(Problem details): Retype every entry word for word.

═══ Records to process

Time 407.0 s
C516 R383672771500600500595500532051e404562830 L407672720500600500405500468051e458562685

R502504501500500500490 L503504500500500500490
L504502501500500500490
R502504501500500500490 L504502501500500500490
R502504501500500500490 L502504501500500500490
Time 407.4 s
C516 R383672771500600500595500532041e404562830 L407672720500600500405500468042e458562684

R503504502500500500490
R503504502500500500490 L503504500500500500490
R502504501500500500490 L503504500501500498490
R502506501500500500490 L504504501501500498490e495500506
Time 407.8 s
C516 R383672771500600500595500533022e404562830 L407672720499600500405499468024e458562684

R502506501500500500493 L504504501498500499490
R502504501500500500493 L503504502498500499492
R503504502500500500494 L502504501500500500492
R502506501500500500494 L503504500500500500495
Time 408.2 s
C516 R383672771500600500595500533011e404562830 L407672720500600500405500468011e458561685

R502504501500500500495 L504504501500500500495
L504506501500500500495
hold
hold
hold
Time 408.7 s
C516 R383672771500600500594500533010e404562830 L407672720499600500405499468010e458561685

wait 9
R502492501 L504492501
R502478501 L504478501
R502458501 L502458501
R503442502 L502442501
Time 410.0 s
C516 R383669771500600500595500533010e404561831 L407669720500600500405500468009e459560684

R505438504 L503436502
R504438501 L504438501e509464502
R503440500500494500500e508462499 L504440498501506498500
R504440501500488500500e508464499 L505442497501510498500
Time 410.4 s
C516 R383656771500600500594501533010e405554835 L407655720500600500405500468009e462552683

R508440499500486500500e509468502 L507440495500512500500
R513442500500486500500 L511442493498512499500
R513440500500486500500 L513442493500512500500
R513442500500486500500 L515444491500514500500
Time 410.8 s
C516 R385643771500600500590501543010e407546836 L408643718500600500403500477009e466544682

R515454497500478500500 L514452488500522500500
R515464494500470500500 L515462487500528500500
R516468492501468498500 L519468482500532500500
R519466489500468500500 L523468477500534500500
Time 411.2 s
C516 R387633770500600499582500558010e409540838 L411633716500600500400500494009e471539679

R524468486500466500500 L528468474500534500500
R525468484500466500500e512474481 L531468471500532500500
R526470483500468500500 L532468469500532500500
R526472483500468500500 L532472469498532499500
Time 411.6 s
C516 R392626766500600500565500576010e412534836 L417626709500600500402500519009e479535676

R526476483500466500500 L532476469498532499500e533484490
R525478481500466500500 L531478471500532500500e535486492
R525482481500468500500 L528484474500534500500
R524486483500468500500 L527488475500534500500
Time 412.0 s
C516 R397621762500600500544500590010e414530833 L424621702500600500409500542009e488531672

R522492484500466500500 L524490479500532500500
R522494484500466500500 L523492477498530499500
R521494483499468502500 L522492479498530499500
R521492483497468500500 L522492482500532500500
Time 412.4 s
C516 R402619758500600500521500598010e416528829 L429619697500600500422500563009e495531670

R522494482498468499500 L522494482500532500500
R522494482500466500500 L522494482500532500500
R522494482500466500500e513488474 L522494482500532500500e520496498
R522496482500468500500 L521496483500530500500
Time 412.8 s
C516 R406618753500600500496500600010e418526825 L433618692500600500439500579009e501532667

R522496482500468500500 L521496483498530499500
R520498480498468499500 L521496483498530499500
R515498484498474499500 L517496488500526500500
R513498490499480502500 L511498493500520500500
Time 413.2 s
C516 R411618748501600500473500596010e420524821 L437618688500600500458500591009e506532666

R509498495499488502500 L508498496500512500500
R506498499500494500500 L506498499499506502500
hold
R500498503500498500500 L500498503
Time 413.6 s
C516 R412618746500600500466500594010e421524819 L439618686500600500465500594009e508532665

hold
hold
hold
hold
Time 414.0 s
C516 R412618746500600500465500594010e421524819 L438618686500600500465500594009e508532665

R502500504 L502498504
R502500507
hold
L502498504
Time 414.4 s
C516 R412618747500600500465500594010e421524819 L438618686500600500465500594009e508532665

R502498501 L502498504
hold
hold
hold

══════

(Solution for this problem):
Time 407.0 s
C516 R383672771500600500595500532051e404562830 L407672720500600500405500468051e458562685

R502504501500500500490 L503504500500500500490
L504502501500500500490
R502504501500500500490 L504502501500500500490
R502504501500500500490 L502504501500500500490
Time 407.4 s
C516 R383672771500600500595500532041e404562830 L407672720500600500405500468042e458562684

R503504502500500500490
R503504502500500500490 L503504500500500500490
R502504501500500500490 L503504500501500498490
R502506501500500500490 L504504501501500498490e495500506
Time 407.8 s
C516 R383672771500600500595500533022e404562830 L407672720499600500405499468024e458562684

R502506501500500500493 L504504501498500499490
R502504501500500500493 L503504502498500499492
R503504502500500500494 L502504501500500500492
R502506501500500500494 L503504500500500500495
Time 408.2 s
C516 R383672771500600500595500533011e404562830 L407672720500600500405500468011e458561685

R502504501500500500495 L504504501500500500495
L504506501500500500495
hold
hold
hold
Time 408.7 s
C516 R383672771500600500594500533010e404562830 L407672720499600500405499468010e458561685

wait 9
R502492501 L504492501
R502478501 L504478501
R502458501 L502458501
R503442502 L502442501
Time 410.0 s
C516 R383669771500600500595500533010e404561831 L407669720500600500405500468009e459560684

R505438504 L503436502
R504438501 L504438501e509464502
R503440500500494500500e508462499 L504440498501506498500
R504440501500488500500e508464499 L505442497501510498500
Time 410.4 s
C516 R383656771500600500594501533010e405554835 L407655720500600500405500468009e462552683

R508440499500486500500e509468502 L507440495500512500500
R513442500500486500500 L511442493498512499500
R513440500500486500500 L513442493500512500500
R513442500500486500500 L515444491500514500500
Time 410.8 s
C516 R385643771500600500590501543010e407546836 L408643718500600500403500477009e466544682

R515454497500478500500 L514452488500522500500
R515464494500470500500 L515462487500528500500
R516468492501468498500 L519468482500532500500
R519466489500468500500 L523468477500534500500
Time 411.2 s
C516 R387633770500600499582500558010e409540838 L411633716500600500400500494009e471539679

R524468486500466500500 L528468474500534500500
R525468484500466500500e512474481 L531468471500532500500
R526470483500468500500 L532468469500532500500
R526472483500468500500 L532472469498532499500
Time 411.6 s
C516 R392626766500600500565500576010e412534836 L417626709500600500402500519009e479535676

R526476483500466500500 L532476469498532499500e533484490
R525478481500466500500 L531478471500532500500e535486492
R525482481500468500500 L528484474500534500500
R524486483500468500500 L527488475500534500500
Time 412.0 s
C516 R397621762500600500544500590010e414530833 L424621702500600500409500542009e488531672

R522492484500466500500 L524490479500532500500
R522494484500466500500 L523492477498530499500
R521494483499468502500 L522492479498530499500
R521492483497468500500 L522492482500532500500
Time 412.4 s
C516 R402619758500600500521500598010e416528829 L429619697500600500422500563009e495531670

R522494482498468499500 L522494482500532500500
R522494482500466500500 L522494482500532500500
R522494482500466500500e513488474 L522494482500532500500e520496498
R522496482500468500500 L521496483500530500500
Time 412.8 s
C516 R406618753500600500496500600010e418526825 L433618692500600500439500579009e501532667

R522496482500468500500 L521496483498530499500
R520498480498468499500 L521496483498530499500
R515498484498474499500 L517496488500526500500
R513498490499480502500 L511498493500520500500
Time 413.2 s
C516 R411618748501600500473500596010e420524821 L437618688500600500458500591009e506532666

R509498495499488502500 L508498496500512500500
R506498499500494500500 L506498499499506502500
hold
R500498503500498500500 L500498503
Time 413.6 s
C516 R412618746500600500466500594010e421524819 L439618686500600500465500594009e508532665

hold
hold
hold
hold
Time 414.0 s
C516 R412618746500600500465500594010e421524819 L438618686500600500465500594009e508532665

R502500504 L502498504
R502500507
hold
L502498504
Time 414.4 s
C516 R412618747500600500465500594010e421524819 L438618686500600500465500594009e508532665

R502498501 L502498504
hold
hold
hold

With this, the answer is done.